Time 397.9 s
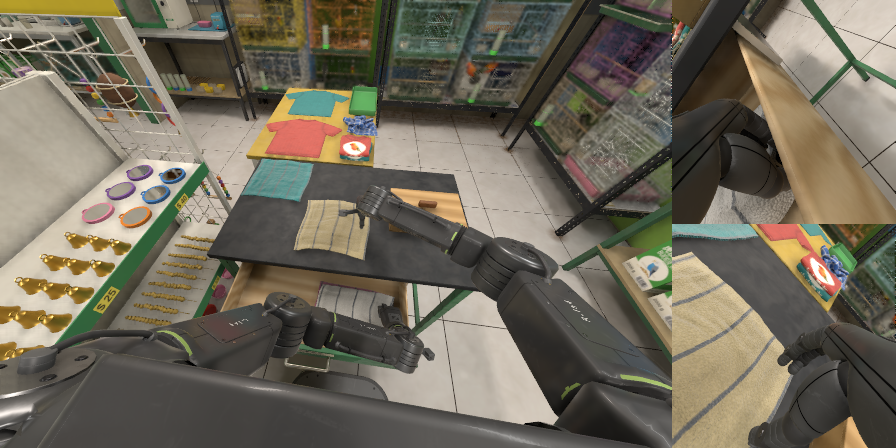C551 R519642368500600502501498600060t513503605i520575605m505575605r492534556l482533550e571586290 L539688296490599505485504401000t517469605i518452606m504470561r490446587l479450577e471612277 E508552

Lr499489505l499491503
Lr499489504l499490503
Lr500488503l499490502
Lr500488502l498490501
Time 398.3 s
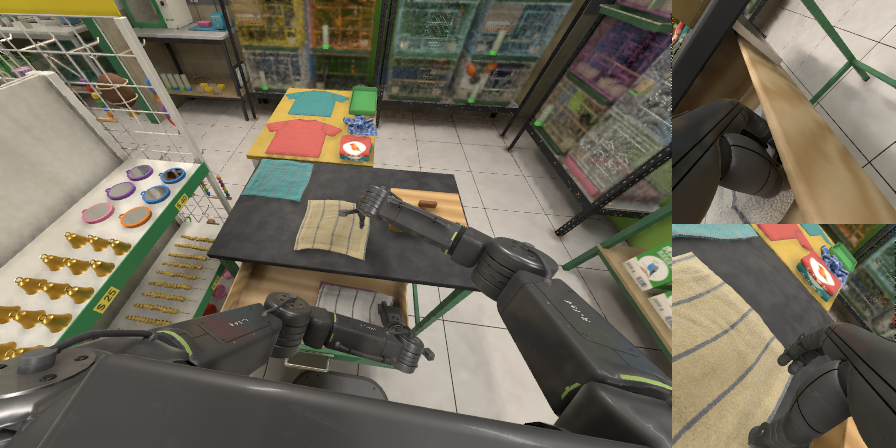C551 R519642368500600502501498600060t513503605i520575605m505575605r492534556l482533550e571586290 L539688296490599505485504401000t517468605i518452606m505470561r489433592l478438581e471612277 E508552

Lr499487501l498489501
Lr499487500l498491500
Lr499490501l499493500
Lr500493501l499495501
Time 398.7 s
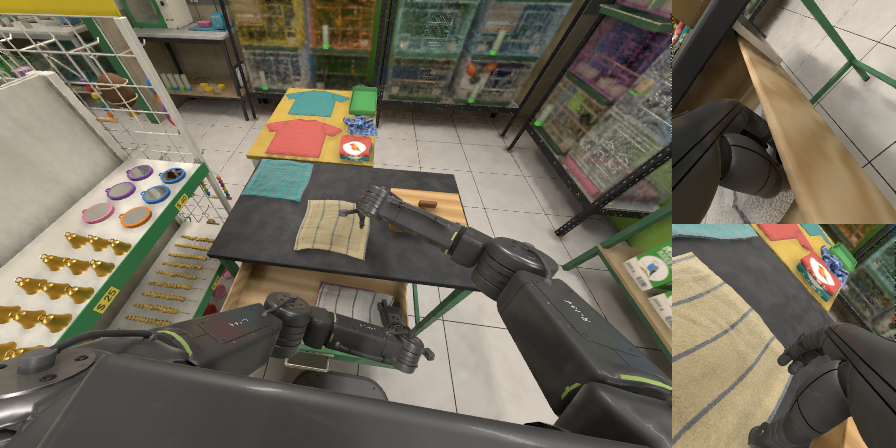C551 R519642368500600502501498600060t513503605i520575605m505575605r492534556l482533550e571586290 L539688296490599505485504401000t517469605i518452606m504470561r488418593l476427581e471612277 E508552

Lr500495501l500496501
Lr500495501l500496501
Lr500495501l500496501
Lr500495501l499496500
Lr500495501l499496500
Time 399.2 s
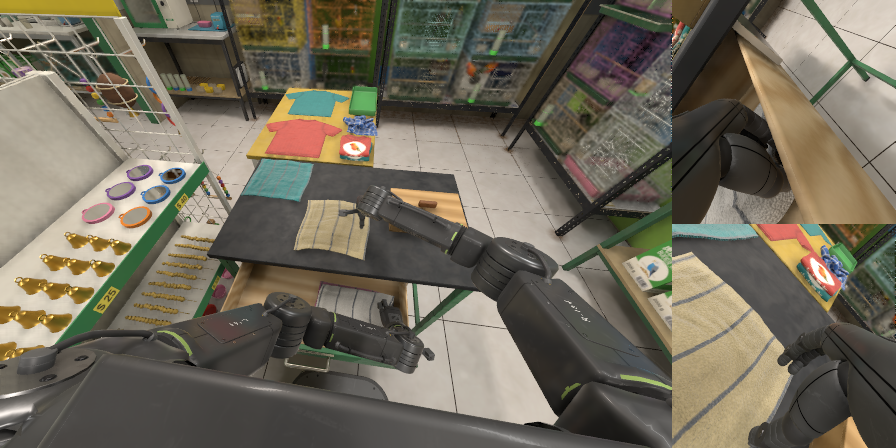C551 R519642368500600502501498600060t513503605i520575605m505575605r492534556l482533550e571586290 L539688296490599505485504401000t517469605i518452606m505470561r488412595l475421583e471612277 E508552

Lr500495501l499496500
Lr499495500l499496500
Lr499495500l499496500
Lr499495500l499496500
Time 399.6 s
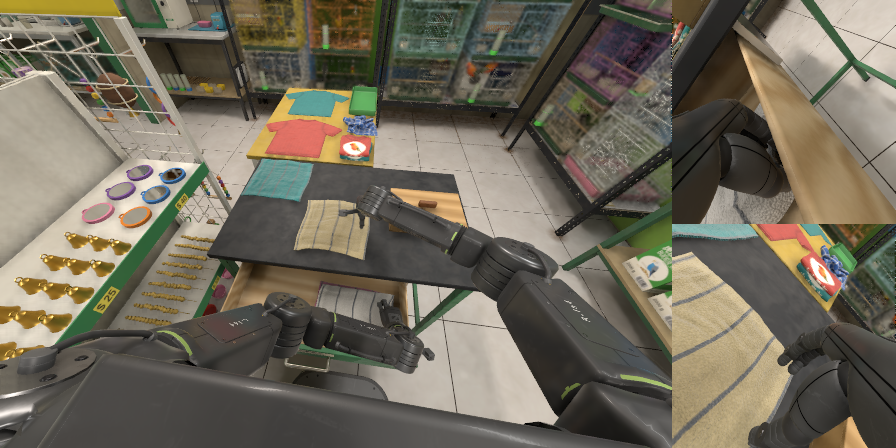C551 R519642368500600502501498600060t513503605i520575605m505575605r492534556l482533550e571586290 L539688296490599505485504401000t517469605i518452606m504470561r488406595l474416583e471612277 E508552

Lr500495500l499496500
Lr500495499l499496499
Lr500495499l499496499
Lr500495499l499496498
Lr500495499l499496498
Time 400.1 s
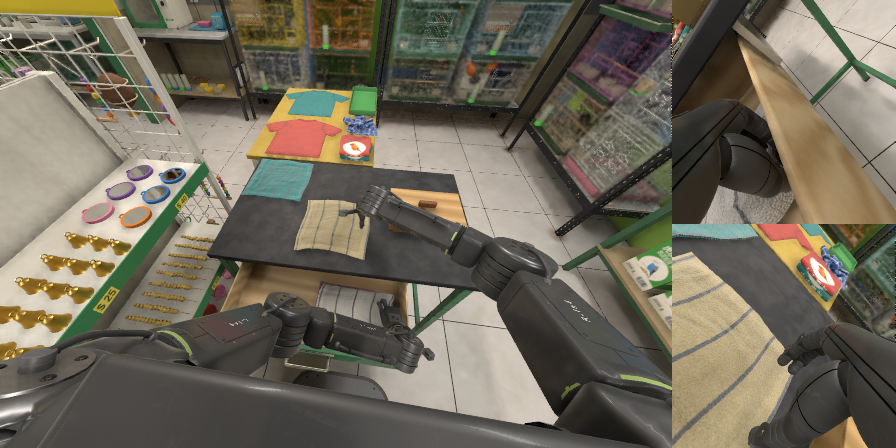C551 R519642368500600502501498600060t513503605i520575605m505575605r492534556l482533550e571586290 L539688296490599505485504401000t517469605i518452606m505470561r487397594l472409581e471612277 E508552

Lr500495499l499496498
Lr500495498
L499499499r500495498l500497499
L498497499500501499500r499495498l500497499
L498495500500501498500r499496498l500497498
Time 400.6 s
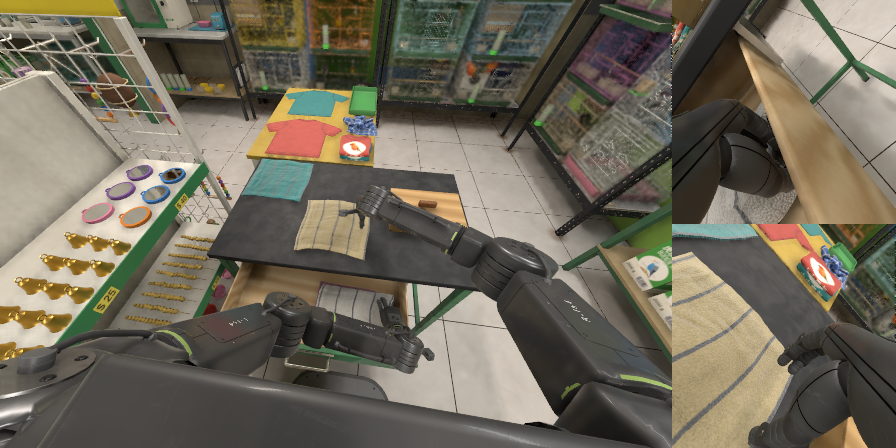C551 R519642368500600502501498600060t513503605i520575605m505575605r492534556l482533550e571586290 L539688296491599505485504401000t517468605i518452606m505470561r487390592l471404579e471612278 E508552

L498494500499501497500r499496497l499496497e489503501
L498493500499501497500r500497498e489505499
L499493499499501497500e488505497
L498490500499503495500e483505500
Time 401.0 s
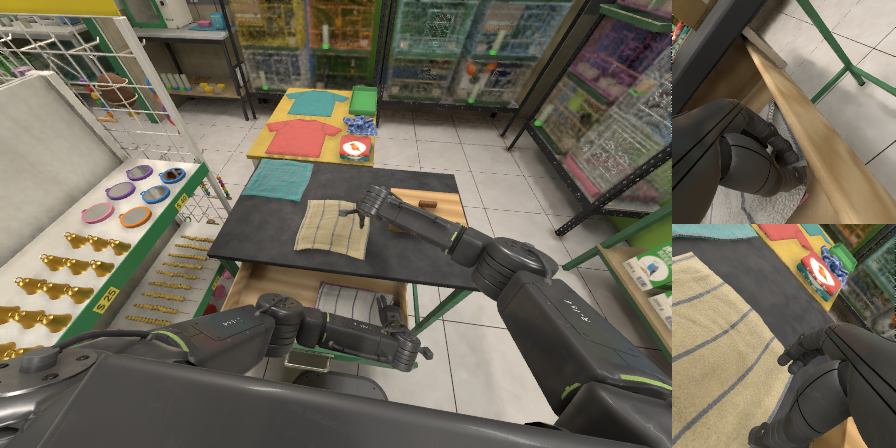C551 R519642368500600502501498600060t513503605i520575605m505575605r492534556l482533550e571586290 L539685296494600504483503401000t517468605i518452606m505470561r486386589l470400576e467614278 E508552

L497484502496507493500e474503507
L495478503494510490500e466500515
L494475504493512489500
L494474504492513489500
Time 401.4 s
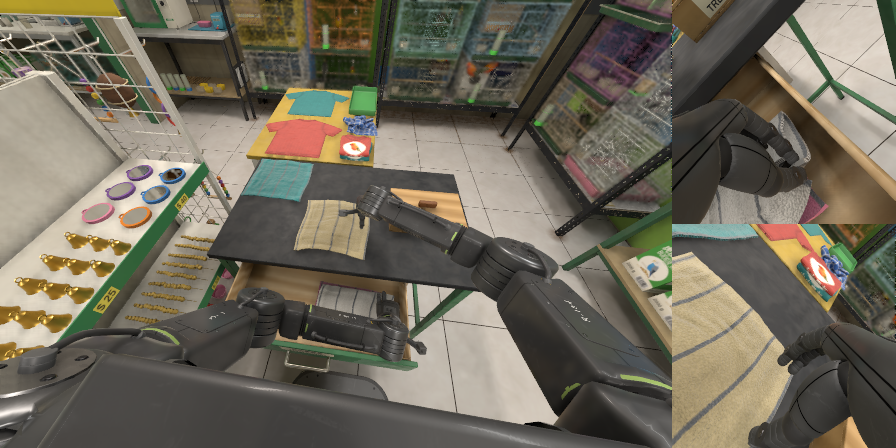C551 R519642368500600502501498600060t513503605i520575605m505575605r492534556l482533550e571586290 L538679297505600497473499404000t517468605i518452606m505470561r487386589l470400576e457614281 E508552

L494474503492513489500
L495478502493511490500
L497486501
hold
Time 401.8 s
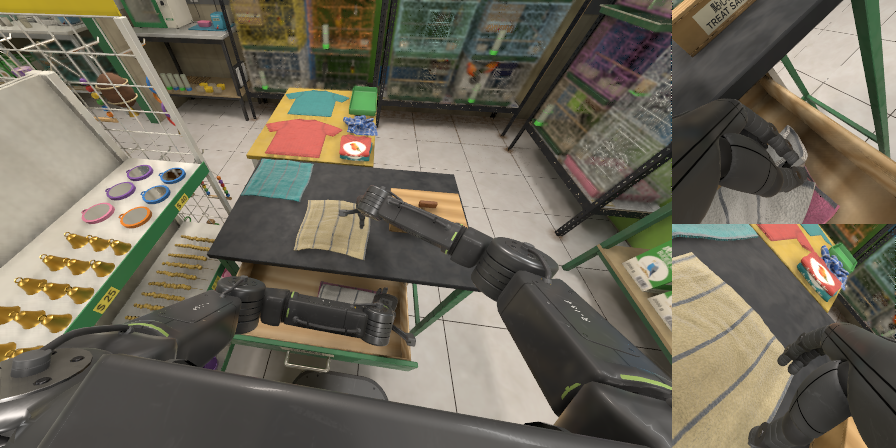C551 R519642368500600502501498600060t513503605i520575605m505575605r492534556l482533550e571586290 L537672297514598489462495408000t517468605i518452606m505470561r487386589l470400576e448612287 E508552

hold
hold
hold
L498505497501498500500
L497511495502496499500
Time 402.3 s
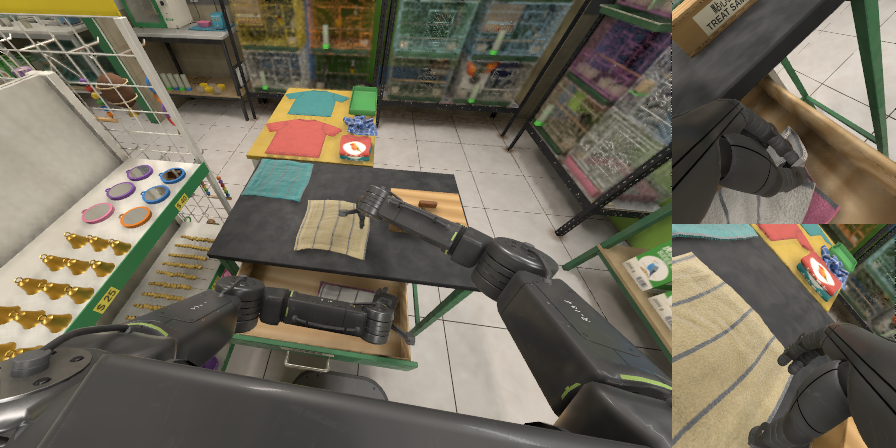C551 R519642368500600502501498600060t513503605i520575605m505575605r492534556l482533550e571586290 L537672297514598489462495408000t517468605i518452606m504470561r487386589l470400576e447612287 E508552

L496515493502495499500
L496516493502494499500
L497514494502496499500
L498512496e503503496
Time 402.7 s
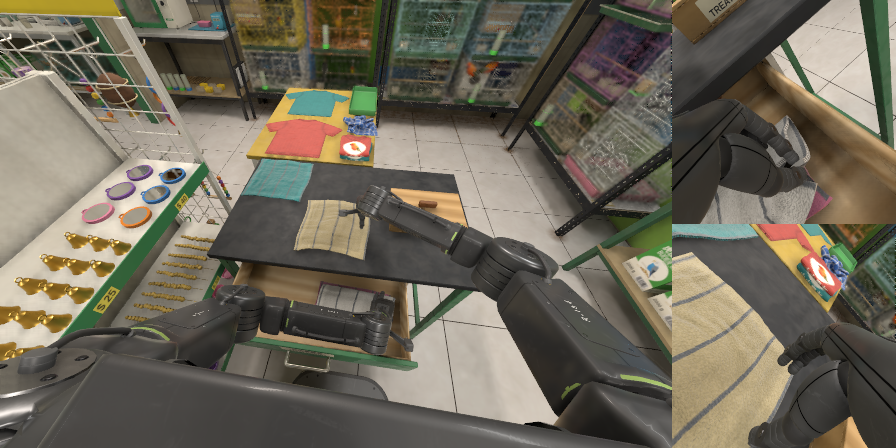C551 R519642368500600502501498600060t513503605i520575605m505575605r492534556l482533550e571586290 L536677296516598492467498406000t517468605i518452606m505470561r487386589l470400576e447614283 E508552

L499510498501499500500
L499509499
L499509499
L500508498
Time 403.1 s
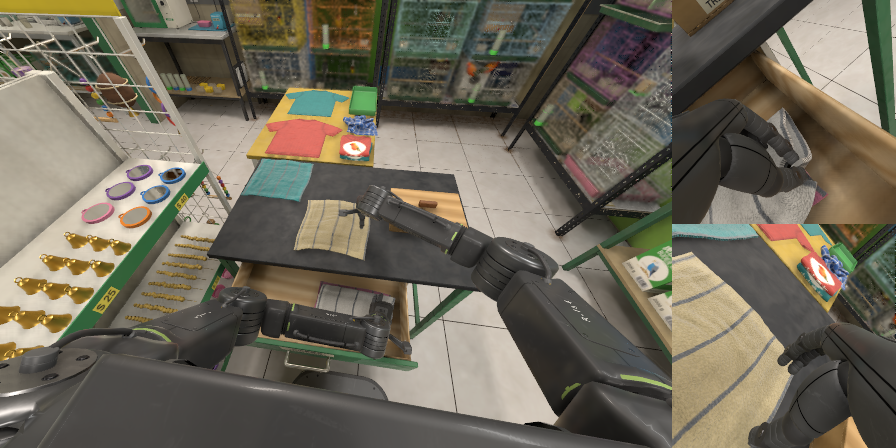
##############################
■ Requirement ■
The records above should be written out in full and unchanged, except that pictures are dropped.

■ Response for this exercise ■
Time 397.9 s
C551 R519642368500600502501498600060t513503605i520575605m505575605r492534556l482533550e571586290 L539688296490599505485504401000t517469605i518452606m504470561r490446587l479450577e471612277 E508552

Lr499489505l499491503
Lr499489504l499490503
Lr500488503l499490502
Lr500488502l498490501
Time 398.3 s
C551 R519642368500600502501498600060t513503605i520575605m505575605r492534556l482533550e571586290 L539688296490599505485504401000t517468605i518452606m505470561r489433592l478438581e471612277 E508552

Lr499487501l498489501
Lr499487500l498491500
Lr499490501l499493500
Lr500493501l499495501
Time 398.7 s
C551 R519642368500600502501498600060t513503605i520575605m505575605r492534556l482533550e571586290 L539688296490599505485504401000t517469605i518452606m504470561r488418593l476427581e471612277 E508552

Lr500495501l500496501
Lr500495501l500496501
Lr500495501l500496501
Lr500495501l499496500
Lr500495501l499496500
Time 399.2 s
C551 R519642368500600502501498600060t513503605i520575605m505575605r492534556l482533550e571586290 L539688296490599505485504401000t517469605i518452606m505470561r488412595l475421583e471612277 E508552

Lr500495501l499496500
Lr499495500l499496500
Lr499495500l499496500
Lr499495500l499496500
Time 399.6 s
C551 R519642368500600502501498600060t513503605i520575605m505575605r492534556l482533550e571586290 L539688296490599505485504401000t517469605i518452606m504470561r488406595l474416583e471612277 E508552

Lr500495500l499496500
Lr500495499l499496499
Lr500495499l499496499
Lr500495499l499496498
Lr500495499l499496498
Time 400.1 s
C551 R519642368500600502501498600060t513503605i520575605m505575605r492534556l482533550e571586290 L539688296490599505485504401000t517469605i518452606m505470561r487397594l472409581e471612277 E508552

Lr500495499l499496498
Lr500495498
L499499499r500495498l500497499
L498497499500501499500r499495498l500497499
L498495500500501498500r499496498l500497498
Time 400.6 s
C551 R519642368500600502501498600060t513503605i520575605m505575605r492534556l482533550e571586290 L539688296491599505485504401000t517468605i518452606m505470561r487390592l471404579e471612278 E508552

L498494500499501497500r499496497l499496497e489503501
L498493500499501497500r500497498e489505499
L499493499499501497500e488505497
L498490500499503495500e483505500
Time 401.0 s
C551 R519642368500600502501498600060t513503605i520575605m505575605r492534556l482533550e571586290 L539685296494600504483503401000t517468605i518452606m505470561r486386589l470400576e467614278 E508552

L497484502496507493500e474503507
L495478503494510490500e466500515
L494475504493512489500
L494474504492513489500
Time 401.4 s
C551 R519642368500600502501498600060t513503605i520575605m505575605r492534556l482533550e571586290 L538679297505600497473499404000t517468605i518452606m505470561r487386589l470400576e457614281 E508552

L494474503492513489500
L495478502493511490500
L497486501
hold
Time 401.8 s
C551 R519642368500600502501498600060t513503605i520575605m505575605r492534556l482533550e571586290 L537672297514598489462495408000t517468605i518452606m505470561r487386589l470400576e448612287 E508552

hold
hold
hold
L498505497501498500500
L497511495502496499500
Time 402.3 s
C551 R519642368500600502501498600060t513503605i520575605m505575605r492534556l482533550e571586290 L537672297514598489462495408000t517468605i518452606m504470561r487386589l470400576e447612287 E508552

L496515493502495499500
L496516493502494499500
L497514494502496499500
L498512496e503503496
Time 402.7 s
C551 R519642368500600502501498600060t513503605i520575605m505575605r492534556l482533550e571586290 L536677296516598492467498406000t517468605i518452606m505470561r487386589l470400576e447614283 E508552

L499510498501499500500
L499509499
L499509499
L500508498
Time 403.1 s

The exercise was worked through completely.